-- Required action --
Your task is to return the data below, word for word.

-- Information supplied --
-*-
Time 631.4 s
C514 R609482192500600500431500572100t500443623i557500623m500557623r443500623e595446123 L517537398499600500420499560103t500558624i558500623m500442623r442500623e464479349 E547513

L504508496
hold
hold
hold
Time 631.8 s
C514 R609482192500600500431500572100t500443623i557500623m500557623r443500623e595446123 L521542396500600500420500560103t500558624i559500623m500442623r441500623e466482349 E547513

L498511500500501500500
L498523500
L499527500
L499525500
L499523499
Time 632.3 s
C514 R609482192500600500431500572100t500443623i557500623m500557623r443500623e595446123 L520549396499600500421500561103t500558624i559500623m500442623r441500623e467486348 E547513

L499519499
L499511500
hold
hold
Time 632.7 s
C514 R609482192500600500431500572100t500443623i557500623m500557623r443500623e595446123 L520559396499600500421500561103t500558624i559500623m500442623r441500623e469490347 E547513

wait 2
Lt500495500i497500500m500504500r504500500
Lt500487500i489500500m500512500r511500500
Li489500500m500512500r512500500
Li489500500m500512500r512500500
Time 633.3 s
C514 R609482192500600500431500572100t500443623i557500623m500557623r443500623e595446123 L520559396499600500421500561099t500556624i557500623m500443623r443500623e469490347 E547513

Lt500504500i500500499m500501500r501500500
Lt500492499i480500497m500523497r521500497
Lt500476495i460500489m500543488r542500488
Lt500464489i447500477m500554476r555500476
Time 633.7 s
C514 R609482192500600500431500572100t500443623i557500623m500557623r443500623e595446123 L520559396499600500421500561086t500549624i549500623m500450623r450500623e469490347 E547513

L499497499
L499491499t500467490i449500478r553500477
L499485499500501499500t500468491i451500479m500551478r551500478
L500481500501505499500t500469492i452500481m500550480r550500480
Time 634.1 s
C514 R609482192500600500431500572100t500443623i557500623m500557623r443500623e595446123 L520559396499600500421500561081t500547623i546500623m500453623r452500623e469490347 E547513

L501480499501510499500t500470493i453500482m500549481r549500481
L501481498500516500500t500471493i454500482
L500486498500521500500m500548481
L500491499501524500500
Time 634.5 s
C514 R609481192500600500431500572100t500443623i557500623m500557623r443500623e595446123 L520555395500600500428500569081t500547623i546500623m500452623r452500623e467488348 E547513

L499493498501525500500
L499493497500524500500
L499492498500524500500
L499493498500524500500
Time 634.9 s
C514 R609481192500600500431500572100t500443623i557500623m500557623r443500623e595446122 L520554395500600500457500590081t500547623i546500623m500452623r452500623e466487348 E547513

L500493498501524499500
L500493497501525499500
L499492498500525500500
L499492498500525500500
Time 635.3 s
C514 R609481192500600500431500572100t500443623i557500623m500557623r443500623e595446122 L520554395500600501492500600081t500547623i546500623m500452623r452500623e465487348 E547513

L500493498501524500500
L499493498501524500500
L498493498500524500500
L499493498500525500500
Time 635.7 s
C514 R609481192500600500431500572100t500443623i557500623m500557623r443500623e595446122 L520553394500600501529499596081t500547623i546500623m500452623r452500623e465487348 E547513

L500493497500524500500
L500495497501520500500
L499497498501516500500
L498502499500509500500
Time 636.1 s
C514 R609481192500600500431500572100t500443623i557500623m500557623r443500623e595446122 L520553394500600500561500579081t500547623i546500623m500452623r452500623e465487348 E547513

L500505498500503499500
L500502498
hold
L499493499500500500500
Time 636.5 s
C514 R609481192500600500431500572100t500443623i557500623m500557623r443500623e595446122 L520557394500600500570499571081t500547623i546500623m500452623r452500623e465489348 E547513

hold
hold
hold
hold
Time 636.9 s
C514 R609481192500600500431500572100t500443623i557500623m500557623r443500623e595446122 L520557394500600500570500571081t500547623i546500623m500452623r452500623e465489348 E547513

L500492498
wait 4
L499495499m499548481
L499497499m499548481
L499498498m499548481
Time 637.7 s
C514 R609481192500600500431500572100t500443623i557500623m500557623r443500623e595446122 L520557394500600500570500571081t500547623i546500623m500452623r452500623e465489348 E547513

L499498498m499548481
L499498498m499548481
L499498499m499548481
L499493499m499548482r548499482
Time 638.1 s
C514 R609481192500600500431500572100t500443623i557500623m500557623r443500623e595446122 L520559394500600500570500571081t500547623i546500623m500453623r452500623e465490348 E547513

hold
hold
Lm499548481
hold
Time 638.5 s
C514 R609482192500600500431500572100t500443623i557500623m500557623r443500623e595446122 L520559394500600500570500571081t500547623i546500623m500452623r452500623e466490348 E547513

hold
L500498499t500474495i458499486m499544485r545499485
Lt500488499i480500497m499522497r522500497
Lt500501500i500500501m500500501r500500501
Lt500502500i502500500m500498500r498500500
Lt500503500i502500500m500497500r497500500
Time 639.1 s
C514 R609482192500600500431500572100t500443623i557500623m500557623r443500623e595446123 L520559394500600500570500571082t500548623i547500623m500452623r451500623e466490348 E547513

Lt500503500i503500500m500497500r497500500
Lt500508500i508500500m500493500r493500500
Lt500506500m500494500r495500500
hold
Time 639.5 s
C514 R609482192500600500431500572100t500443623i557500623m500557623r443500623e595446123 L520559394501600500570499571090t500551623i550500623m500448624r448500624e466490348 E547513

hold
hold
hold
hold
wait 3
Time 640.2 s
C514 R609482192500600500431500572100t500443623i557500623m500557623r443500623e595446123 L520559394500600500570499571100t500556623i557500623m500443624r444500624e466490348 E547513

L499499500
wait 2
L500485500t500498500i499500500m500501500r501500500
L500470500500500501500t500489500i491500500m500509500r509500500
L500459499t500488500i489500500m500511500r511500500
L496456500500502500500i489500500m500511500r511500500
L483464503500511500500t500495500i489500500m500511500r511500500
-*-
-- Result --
Time 631.4 s
C514 R609482192500600500431500572100t500443623i557500623m500557623r443500623e595446123 L517537398499600500420499560103t500558624i558500623m500442623r442500623e464479349 E547513

L504508496
hold
hold
hold
Time 631.8 s
C514 R609482192500600500431500572100t500443623i557500623m500557623r443500623e595446123 L521542396500600500420500560103t500558624i559500623m500442623r441500623e466482349 E547513

L498511500500501500500
L498523500
L499527500
L499525500
L499523499
Time 632.3 s
C514 R609482192500600500431500572100t500443623i557500623m500557623r443500623e595446123 L520549396499600500421500561103t500558624i559500623m500442623r441500623e467486348 E547513

L499519499
L499511500
hold
hold
Time 632.7 s
C514 R609482192500600500431500572100t500443623i557500623m500557623r443500623e595446123 L520559396499600500421500561103t500558624i559500623m500442623r441500623e469490347 E547513

wait 2
Lt500495500i497500500m500504500r504500500
Lt500487500i489500500m500512500r511500500
Li489500500m500512500r512500500
Li489500500m500512500r512500500
Time 633.3 s
C514 R609482192500600500431500572100t500443623i557500623m500557623r443500623e595446123 L520559396499600500421500561099t500556624i557500623m500443623r443500623e469490347 E547513

Lt500504500i500500499m500501500r501500500
Lt500492499i480500497m500523497r521500497
Lt500476495i460500489m500543488r542500488
Lt500464489i447500477m500554476r555500476
Time 633.7 s
C514 R609482192500600500431500572100t500443623i557500623m500557623r443500623e595446123 L520559396499600500421500561086t500549624i549500623m500450623r450500623e469490347 E547513

L499497499
L499491499t500467490i449500478r553500477
L499485499500501499500t500468491i451500479m500551478r551500478
L500481500501505499500t500469492i452500481m500550480r550500480
Time 634.1 s
C514 R609482192500600500431500572100t500443623i557500623m500557623r443500623e595446123 L520559396499600500421500561081t500547623i546500623m500453623r452500623e469490347 E547513

L501480499501510499500t500470493i453500482m500549481r549500481
L501481498500516500500t500471493i454500482
L500486498500521500500m500548481
L500491499501524500500
Time 634.5 s
C514 R609481192500600500431500572100t500443623i557500623m500557623r443500623e595446123 L520555395500600500428500569081t500547623i546500623m500452623r452500623e467488348 E547513

L499493498501525500500
L499493497500524500500
L499492498500524500500
L499493498500524500500
Time 634.9 s
C514 R609481192500600500431500572100t500443623i557500623m500557623r443500623e595446122 L520554395500600500457500590081t500547623i546500623m500452623r452500623e466487348 E547513

L500493498501524499500
L500493497501525499500
L499492498500525500500
L499492498500525500500
Time 635.3 s
C514 R609481192500600500431500572100t500443623i557500623m500557623r443500623e595446122 L520554395500600501492500600081t500547623i546500623m500452623r452500623e465487348 E547513

L500493498501524500500
L499493498501524500500
L498493498500524500500
L499493498500525500500
Time 635.7 s
C514 R609481192500600500431500572100t500443623i557500623m500557623r443500623e595446122 L520553394500600501529499596081t500547623i546500623m500452623r452500623e465487348 E547513

L500493497500524500500
L500495497501520500500
L499497498501516500500
L498502499500509500500
Time 636.1 s
C514 R609481192500600500431500572100t500443623i557500623m500557623r443500623e595446122 L520553394500600500561500579081t500547623i546500623m500452623r452500623e465487348 E547513

L500505498500503499500
L500502498
hold
L499493499500500500500
Time 636.5 s
C514 R609481192500600500431500572100t500443623i557500623m500557623r443500623e595446122 L520557394500600500570499571081t500547623i546500623m500452623r452500623e465489348 E547513

hold
hold
hold
hold
Time 636.9 s
C514 R609481192500600500431500572100t500443623i557500623m500557623r443500623e595446122 L520557394500600500570500571081t500547623i546500623m500452623r452500623e465489348 E547513

L500492498
wait 4
L499495499m499548481
L499497499m499548481
L499498498m499548481
Time 637.7 s
C514 R609481192500600500431500572100t500443623i557500623m500557623r443500623e595446122 L520557394500600500570500571081t500547623i546500623m500452623r452500623e465489348 E547513

L499498498m499548481
L499498498m499548481
L499498499m499548481
L499493499m499548482r548499482
Time 638.1 s
C514 R609481192500600500431500572100t500443623i557500623m500557623r443500623e595446122 L520559394500600500570500571081t500547623i546500623m500453623r452500623e465490348 E547513

hold
hold
Lm499548481
hold
Time 638.5 s
C514 R609482192500600500431500572100t500443623i557500623m500557623r443500623e595446122 L520559394500600500570500571081t500547623i546500623m500452623r452500623e466490348 E547513

hold
L500498499t500474495i458499486m499544485r545499485
Lt500488499i480500497m499522497r522500497
Lt500501500i500500501m500500501r500500501
Lt500502500i502500500m500498500r498500500
Lt500503500i502500500m500497500r497500500
Time 639.1 s
C514 R609482192500600500431500572100t500443623i557500623m500557623r443500623e595446123 L520559394500600500570500571082t500548623i547500623m500452623r451500623e466490348 E547513

Lt500503500i503500500m500497500r497500500
Lt500508500i508500500m500493500r493500500
Lt500506500m500494500r495500500
hold
Time 639.5 s
C514 R609482192500600500431500572100t500443623i557500623m500557623r443500623e595446123 L520559394501600500570499571090t500551623i550500623m500448624r448500624e466490348 E547513

hold
hold
hold
hold
wait 3
Time 640.2 s
C514 R609482192500600500431500572100t500443623i557500623m500557623r443500623e595446123 L520559394500600500570499571100t500556623i557500623m500443624r444500624e466490348 E547513

L499499500
wait 2
L500485500t500498500i499500500m500501500r501500500
L500470500500500501500t500489500i491500500m500509500r509500500
L500459499t500488500i489500500m500511500r511500500
L496456500500502500500i489500500m500511500r511500500
L483464503500511500500t500495500i489500500m500511500r511500500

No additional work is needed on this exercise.